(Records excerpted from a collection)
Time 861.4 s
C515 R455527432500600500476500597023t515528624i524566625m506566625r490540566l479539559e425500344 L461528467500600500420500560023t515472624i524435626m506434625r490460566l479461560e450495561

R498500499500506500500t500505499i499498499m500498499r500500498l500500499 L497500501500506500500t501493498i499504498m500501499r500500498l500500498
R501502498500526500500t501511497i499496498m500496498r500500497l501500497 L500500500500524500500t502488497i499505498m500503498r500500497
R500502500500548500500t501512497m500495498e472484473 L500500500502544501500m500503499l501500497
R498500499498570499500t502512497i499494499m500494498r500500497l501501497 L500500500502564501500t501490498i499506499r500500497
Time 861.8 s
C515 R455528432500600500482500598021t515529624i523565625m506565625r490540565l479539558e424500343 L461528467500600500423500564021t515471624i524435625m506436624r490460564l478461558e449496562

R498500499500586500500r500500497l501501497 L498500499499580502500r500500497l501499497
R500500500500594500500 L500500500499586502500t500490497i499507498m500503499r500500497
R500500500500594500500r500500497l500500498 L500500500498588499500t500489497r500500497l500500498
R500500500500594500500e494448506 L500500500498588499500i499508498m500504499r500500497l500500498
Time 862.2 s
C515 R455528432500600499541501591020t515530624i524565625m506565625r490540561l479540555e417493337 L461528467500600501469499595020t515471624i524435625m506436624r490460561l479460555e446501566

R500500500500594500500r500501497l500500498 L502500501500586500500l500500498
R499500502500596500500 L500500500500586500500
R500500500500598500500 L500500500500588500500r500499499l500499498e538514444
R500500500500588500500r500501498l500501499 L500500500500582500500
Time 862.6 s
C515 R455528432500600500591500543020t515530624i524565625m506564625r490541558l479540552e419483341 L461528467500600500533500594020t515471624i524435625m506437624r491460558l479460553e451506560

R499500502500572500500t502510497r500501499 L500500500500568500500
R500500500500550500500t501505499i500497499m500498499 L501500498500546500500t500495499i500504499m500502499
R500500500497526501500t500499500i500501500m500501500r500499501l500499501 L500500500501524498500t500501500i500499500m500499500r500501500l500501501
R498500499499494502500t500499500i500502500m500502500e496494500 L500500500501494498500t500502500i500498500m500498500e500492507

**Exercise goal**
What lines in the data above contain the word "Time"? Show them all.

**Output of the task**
Time 861.4 s
Time 861.8 s
Time 862.2 s
Time 862.6 s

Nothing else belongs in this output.